2. Los Espookys (HBO) - What on Earth IS this show? Created by stars Ana Fabrega and the hilariously deadpan SNL writer Julio Torres, Los Espookys was the weirdest thing on TV in 2019. Set in a never-identified Latin American country, the always subtitled half-English, half-Spanish sitcom centers around a group of down-on-their-luck friends who turn their love of horror movies into a business, providing lo-fi campy frights for profit. It's absurd gothic fun fueled by tenderness and charm. Somehow, some way, it got renewed for a second season and I can't wait.  

1. Sex Education (Netflix) - Not nearly as tawdry as the title suggests, the best show of 2019 was a sleeper hit on Netflix whose second season arrives in just a couple weeks. It's a coming-of-age story centered around Otis, an inexperienced high schooler who's smitten with Maeve, the class rebel. She's the only one who knows Otis' secret: his mom (played with glee and gusto by Gillian Anderson) is a famous outspoken sex therapist.

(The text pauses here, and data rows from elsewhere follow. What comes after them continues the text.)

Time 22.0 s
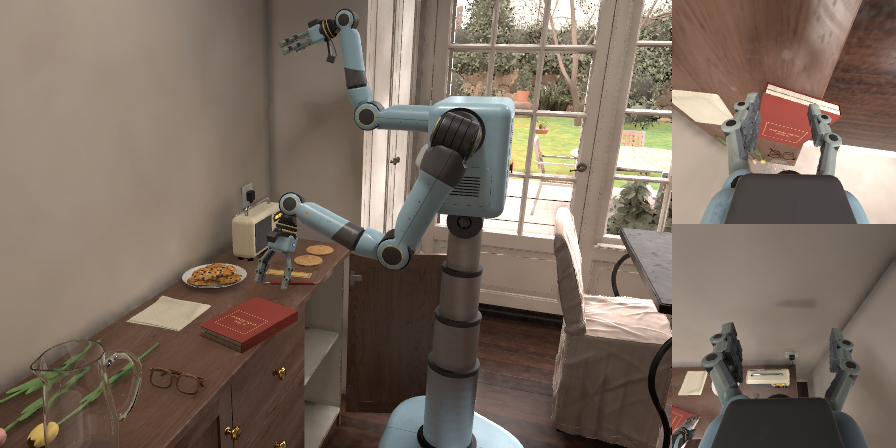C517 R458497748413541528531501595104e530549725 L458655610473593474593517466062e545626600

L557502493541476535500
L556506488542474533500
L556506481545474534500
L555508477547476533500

Maeve hatches a plan to turn Otis' lineage into cash by making him the school sex guru, dispensing paid advice from a run-down lavatory. The subject matter gets a little racy, but it's a funny show with morality and a HUGE heart. Purposely vague in both setting and era (the kids are British, but the town looks like New England and they wear American letter jackets), it's the kind of show I'd imagine John Hughes putting a hearty stamp of approval on. It was the best thing I saw all year.

Dear 2020, bring it. Sincerely, your favorite couch potato.